I’ve experienced a number of commodity cycles in my career and there is always an upside. At some point, everyone who was going to sell will have done so, and those few who want in will find that no one is willing to sell at that level, so there will be large upward share price spikes. We saw a spike in August 2014, and in January 2015 we saw short periods of very strong runs. Now, it’s a compelling time to a buy and hold!
Is gold still the safe haven investment that it has been over the past few years?
I would say so. When most people buy gold it’s because they are looking for protection for their portfolios. Some diversification at this level is not expensive, and could pay large dividends in the future.
We talk about the low gold price in 2015 but at one point in your career gold was $400 and miners were still profitable. Now, we see miners unprofitable at $1100 gold. Why can’t these juniors make money – is there something fundamentally different in the way that the industry is conducting itself that make it so difficult to make money at this gold price?
Much of the difficulty is because the grades being mined today are much lower than in previous years. To counter this, plants have become larger and input costs have increased. However, profitability can and will change according to currency values. We saw this eight months ago when most Canadian producers were barely making any money, but a swing in the Canadian and Australian dollars allowed producers to generate positive cash flow.
What are your thoughts on the massive gold price routing a week ago in the market?
I think a lot of shareholders are throwing in the towel and declaring gold a lousy investment. They see other sectors moving a lot faster and want to get out of precious metals. But this just means that it’s a good time for other investors to get in. I’m doing it personally as the largest shareholder (25%) at McEwen Mining – all of the money I receive from the dividend will be reinvested into the company. What’s in store for McEwen Mining for the remainder of 2015 and into 2016? This year we are expecting our best production year, producing nearly 138,000 oz of gold equivalent. Most of this is due to our El Gallo mine in Mexico, where we expect to see around 50,000 oz produced at a lower cost than previous years. We did experience a gold theft at El Gallo 1 but our insurance has covered 80% of the loss, and we’re still hoping to recover the remainder. Our treasury is strong: we have no debt or sell royalties or metal streams, which I think are quite detrimental to the industry, particularly when margins are being squeezed. We declared our first dividend that will be payable on August 1, 2015.
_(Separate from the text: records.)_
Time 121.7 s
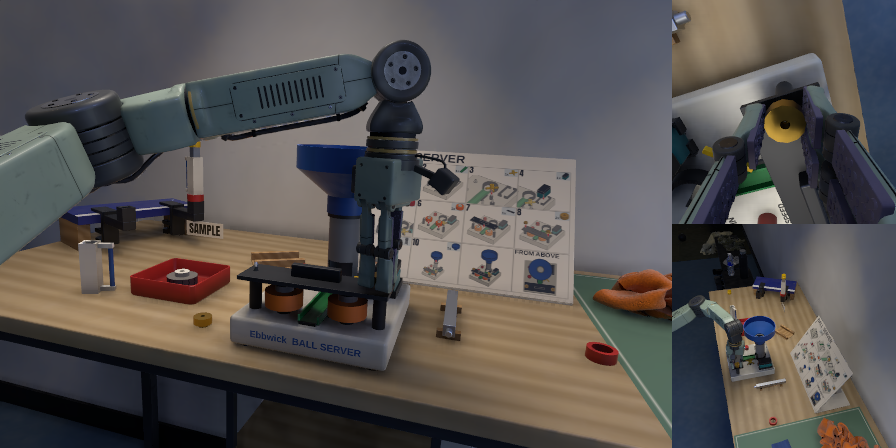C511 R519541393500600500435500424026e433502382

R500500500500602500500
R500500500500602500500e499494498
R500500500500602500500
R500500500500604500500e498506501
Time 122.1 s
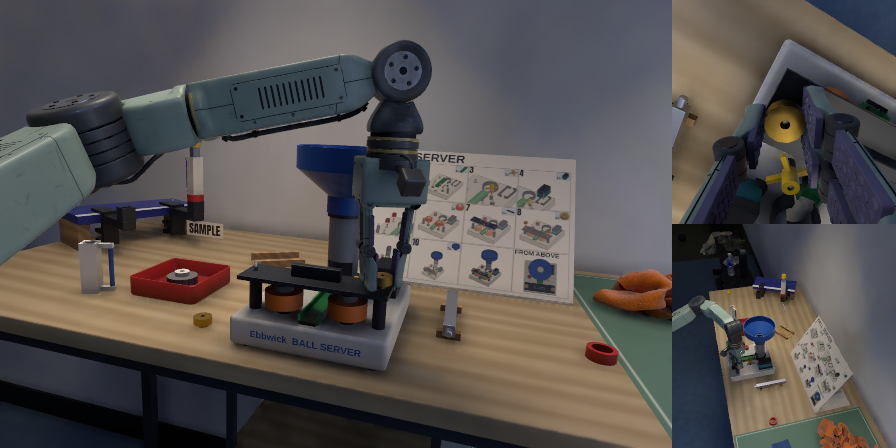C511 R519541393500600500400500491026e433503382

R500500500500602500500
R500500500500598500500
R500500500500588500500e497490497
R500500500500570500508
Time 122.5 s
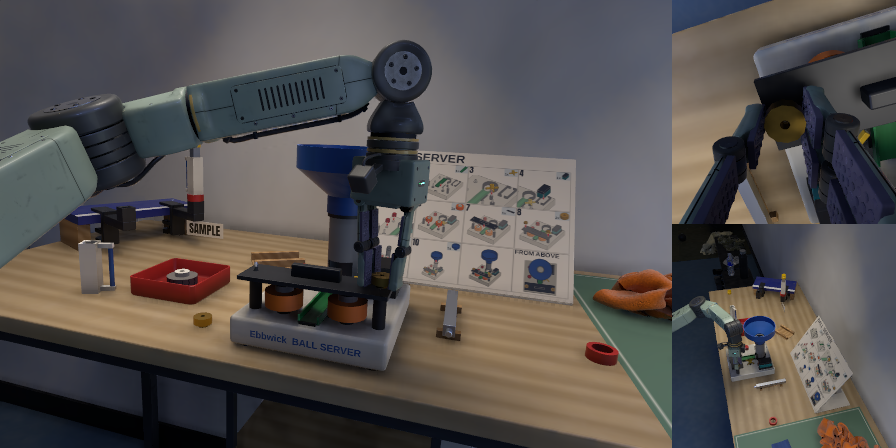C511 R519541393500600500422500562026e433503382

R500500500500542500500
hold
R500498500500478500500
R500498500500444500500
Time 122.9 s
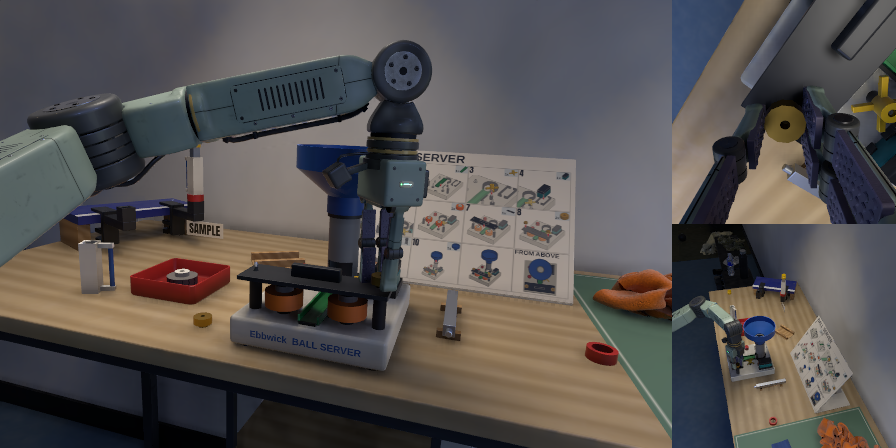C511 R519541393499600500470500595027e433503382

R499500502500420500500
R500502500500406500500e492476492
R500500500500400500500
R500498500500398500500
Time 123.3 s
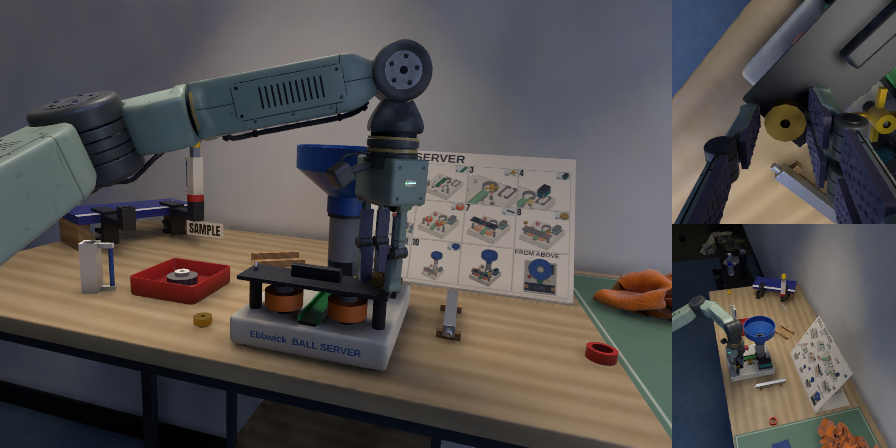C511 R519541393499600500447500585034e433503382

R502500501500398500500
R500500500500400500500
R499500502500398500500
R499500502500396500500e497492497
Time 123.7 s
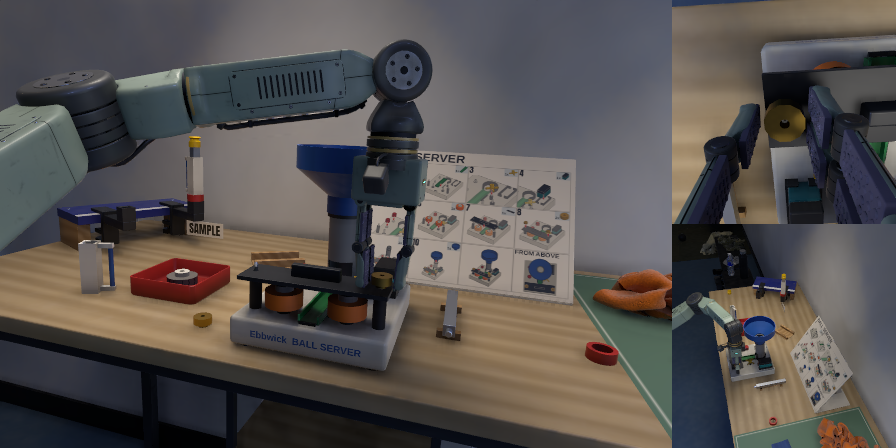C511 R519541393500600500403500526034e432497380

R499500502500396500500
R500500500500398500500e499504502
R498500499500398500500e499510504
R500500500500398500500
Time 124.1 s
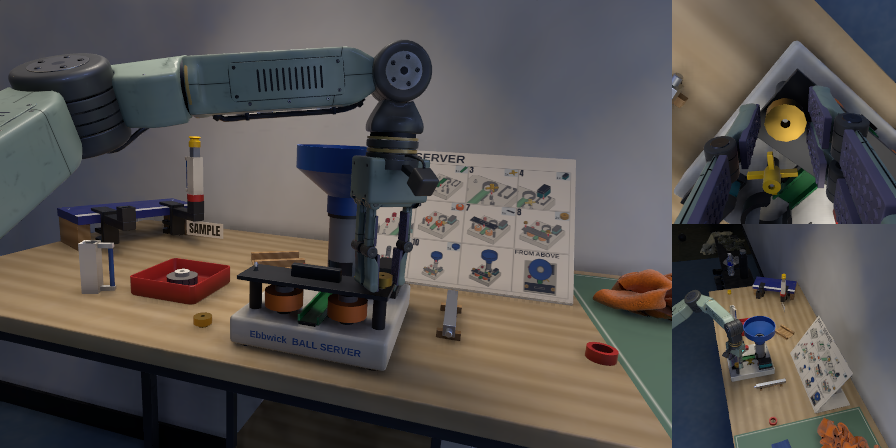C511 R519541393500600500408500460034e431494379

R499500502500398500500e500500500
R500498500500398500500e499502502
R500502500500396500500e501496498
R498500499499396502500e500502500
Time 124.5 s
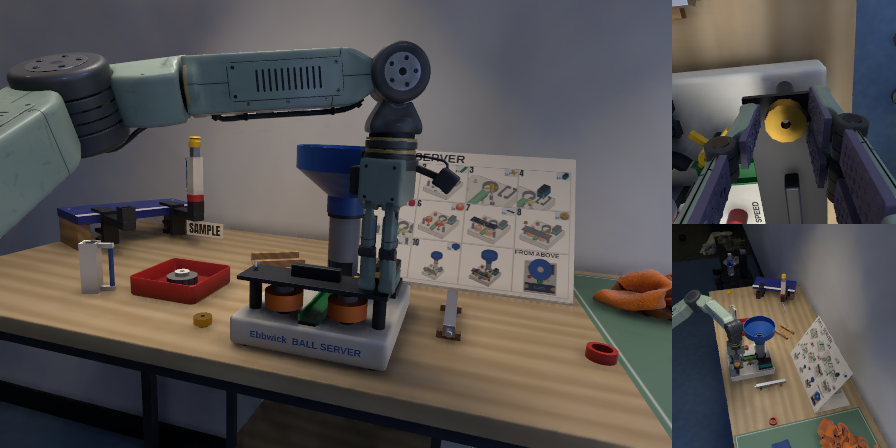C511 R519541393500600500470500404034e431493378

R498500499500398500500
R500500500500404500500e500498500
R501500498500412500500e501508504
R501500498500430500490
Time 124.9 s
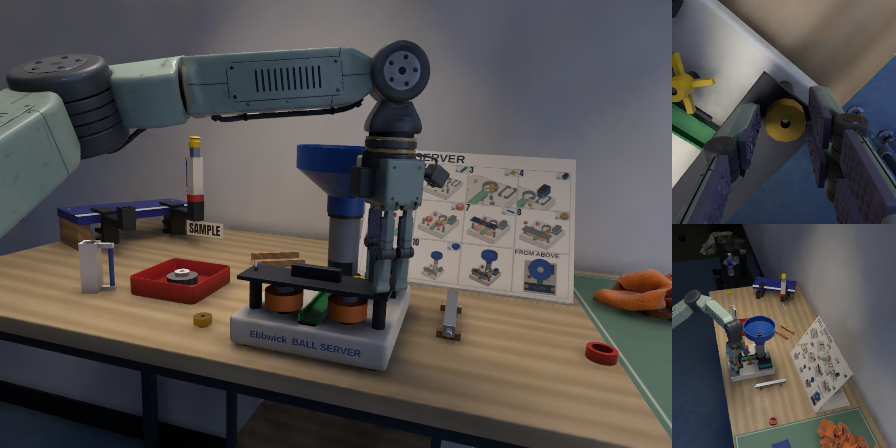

So paying a dividend can be done in this gold price environment?
Absolutely. I’ve always viewed dividends as a form of discipline for management. You have to pay some “economic rent” to the shareholders as we continue to build our share price.
Should investors be wary of Mexican gold stocks in light of the theft that McEwen experienced at El Gallo?
Gold robberies are rare, but there is a criminal element present in Mexico. We’ve taken quite a few additional steps to raise the deterrent: improved boundary fencing, time delays for entry, and Mexican state police present each time we’re pouring and delivering. While it’s another risk that investors may not have previously considered, the probability of a theft occurringremains low. However, shareholders may want to ask their companies just how safe their facilities are.
Finally, do you have any words of advice for investors interested in small-cap gold stocks to weather this volatile gold price environment?
Look closely at the company’s balance sheet to check their debt levels – the smaller the better. See if they have a treasury large enough to take them through the year without them having to go back to the market. Avoid companies who sell royalties and metal streams. I think that’s the way you should look at a small cap company – the ability not just to survive, but also to be in a position to take advantage of opportunities that come along.